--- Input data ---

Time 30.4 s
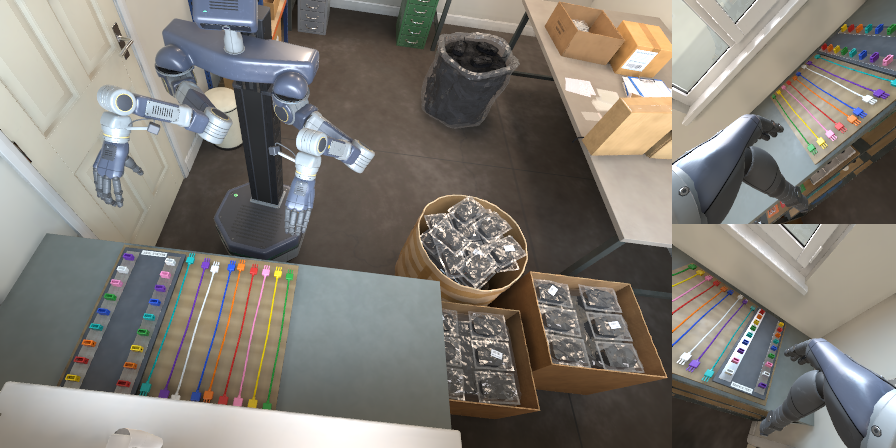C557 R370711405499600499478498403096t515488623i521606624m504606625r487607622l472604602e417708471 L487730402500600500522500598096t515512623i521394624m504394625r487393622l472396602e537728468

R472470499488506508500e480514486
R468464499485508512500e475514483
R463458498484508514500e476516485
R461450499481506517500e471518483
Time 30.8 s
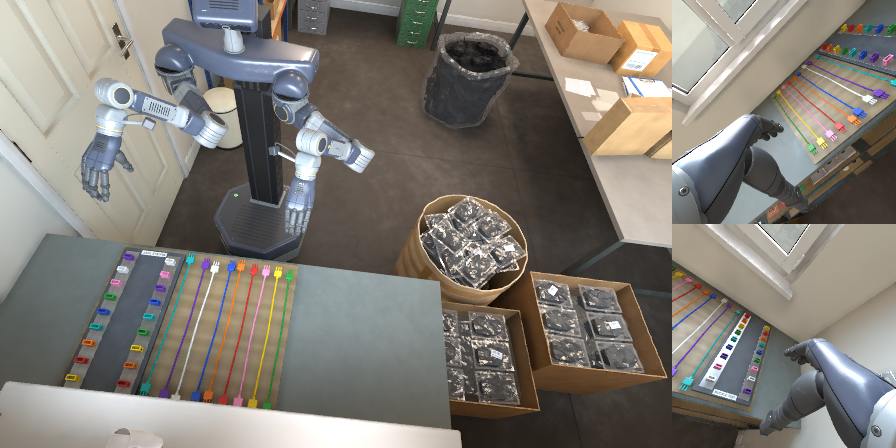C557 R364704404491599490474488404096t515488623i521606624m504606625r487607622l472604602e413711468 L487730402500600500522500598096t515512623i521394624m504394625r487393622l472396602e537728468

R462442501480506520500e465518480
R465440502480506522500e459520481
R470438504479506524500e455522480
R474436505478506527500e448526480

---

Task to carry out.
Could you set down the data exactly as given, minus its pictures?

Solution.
Time 30.4 s
C557 R370711405499600499478498403096t515488623i521606624m504606625r487607622l472604602e417708471 L487730402500600500522500598096t515512623i521394624m504394625r487393622l472396602e537728468

R472470499488506508500e480514486
R468464499485508512500e475514483
R463458498484508514500e476516485
R461450499481506517500e471518483
Time 30.8 s
C557 R364704404491599490474488404096t515488623i521606624m504606625r487607622l472604602e413711468 L487730402500600500522500598096t515512623i521394624m504394625r487393622l472396602e537728468

R462442501480506520500e465518480
R465440502480506522500e459520481
R470438504479506524500e455522480
R474436505478506527500e448526480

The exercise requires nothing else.